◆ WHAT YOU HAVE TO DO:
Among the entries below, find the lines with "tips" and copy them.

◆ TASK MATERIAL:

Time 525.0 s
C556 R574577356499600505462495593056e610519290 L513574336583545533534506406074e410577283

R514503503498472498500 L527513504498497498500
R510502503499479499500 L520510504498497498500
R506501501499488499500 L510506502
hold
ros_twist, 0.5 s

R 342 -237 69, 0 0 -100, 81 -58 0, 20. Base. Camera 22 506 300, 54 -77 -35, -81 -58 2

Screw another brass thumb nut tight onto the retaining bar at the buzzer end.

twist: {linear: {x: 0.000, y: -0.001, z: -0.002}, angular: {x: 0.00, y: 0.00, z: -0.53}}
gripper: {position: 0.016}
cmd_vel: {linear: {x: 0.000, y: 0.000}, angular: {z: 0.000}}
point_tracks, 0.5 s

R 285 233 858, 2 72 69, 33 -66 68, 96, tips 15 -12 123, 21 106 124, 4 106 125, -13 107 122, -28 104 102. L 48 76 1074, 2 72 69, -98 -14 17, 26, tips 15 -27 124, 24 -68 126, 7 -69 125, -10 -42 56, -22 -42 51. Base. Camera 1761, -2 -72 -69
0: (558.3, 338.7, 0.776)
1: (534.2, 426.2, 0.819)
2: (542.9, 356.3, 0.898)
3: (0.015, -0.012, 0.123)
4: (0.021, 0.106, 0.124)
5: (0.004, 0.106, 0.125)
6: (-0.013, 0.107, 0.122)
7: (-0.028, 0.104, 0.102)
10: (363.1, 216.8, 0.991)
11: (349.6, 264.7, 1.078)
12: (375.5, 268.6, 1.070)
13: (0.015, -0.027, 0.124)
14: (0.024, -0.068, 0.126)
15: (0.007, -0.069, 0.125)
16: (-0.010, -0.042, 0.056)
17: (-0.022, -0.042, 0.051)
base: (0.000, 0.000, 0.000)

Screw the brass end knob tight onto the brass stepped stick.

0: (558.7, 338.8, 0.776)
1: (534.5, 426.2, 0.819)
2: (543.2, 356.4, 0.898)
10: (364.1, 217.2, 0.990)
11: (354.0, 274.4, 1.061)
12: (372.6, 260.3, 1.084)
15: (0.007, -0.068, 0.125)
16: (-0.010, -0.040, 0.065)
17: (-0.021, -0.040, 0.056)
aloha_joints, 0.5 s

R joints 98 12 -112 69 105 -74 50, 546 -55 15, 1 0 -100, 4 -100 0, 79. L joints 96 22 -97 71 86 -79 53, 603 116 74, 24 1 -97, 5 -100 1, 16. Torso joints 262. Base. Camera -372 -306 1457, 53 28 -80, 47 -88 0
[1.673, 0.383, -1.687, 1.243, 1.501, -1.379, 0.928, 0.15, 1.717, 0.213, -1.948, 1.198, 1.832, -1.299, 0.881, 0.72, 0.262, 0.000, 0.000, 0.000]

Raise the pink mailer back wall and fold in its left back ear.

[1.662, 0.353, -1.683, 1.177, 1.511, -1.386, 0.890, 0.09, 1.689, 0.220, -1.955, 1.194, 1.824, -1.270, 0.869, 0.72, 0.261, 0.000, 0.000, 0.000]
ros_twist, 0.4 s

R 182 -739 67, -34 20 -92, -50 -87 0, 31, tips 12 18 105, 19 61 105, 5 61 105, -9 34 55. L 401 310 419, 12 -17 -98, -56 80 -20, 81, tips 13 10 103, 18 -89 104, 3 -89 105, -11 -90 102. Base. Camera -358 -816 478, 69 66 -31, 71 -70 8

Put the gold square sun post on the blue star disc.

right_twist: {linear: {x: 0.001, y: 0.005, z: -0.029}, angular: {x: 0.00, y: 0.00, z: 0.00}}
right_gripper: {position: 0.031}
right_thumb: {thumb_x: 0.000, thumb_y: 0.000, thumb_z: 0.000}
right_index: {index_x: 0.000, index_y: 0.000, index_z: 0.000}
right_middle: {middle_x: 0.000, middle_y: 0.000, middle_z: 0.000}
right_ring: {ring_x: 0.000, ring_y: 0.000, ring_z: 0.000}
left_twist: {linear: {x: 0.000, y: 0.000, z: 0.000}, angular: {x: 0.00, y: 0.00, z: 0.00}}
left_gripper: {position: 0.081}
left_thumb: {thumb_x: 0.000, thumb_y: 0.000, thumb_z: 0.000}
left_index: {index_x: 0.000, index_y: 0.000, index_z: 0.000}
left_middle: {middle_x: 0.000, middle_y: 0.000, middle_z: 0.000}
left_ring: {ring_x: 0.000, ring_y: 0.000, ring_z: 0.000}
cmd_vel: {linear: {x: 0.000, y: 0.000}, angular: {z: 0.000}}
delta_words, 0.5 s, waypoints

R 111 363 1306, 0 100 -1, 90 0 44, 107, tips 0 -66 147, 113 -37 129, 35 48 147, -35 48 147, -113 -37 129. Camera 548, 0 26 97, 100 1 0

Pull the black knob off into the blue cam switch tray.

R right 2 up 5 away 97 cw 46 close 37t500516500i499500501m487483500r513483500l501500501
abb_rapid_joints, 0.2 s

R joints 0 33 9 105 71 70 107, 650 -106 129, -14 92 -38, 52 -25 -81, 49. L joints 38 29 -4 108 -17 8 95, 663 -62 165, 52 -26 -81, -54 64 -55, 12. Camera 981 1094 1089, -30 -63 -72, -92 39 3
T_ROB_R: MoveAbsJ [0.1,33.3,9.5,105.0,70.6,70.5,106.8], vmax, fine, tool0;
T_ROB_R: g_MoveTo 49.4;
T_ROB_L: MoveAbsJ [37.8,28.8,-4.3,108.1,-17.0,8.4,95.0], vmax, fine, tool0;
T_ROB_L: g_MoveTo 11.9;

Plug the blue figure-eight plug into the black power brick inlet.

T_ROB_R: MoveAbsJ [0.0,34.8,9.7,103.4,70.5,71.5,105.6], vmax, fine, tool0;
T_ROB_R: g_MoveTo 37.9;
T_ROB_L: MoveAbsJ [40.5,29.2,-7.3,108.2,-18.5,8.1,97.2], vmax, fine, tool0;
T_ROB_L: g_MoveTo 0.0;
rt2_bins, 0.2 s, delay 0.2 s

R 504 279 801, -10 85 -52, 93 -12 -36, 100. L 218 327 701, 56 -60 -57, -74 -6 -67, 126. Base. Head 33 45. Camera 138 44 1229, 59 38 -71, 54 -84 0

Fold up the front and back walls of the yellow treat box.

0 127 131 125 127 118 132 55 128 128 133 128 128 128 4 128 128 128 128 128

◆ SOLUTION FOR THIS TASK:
R 285 233 858, 2 72 69, 33 -66 68, 96, tips 15 -12 123, 21 106 124, 4 106 125, -13 107 122, -28 104 102. L 48 76 1074, 2 72 69, -98 -14 17, 26, tips 15 -27 124, 24 -68 126, 7 -69 125, -10 -42 56, -22 -42 51. Base. Camera 1761, -2 -72 -69
R 182 -739 67, -34 20 -92, -50 -87 0, 31, tips 12 18 105, 19 61 105, 5 61 105, -9 34 55. L 401 310 419, 12 -17 -98, -56 80 -20, 81, tips 13 10 103, 18 -89 104, 3 -89 105, -11 -90 102. Base. Camera -358 -816 478, 69 66 -31, 71 -70 8
R 111 363 1306, 0 100 -1, 90 0 44, 107, tips 0 -66 147, 113 -37 129, 35 48 147, -35 48 147, -113 -37 129. Camera 548, 0 26 97, 100 1 0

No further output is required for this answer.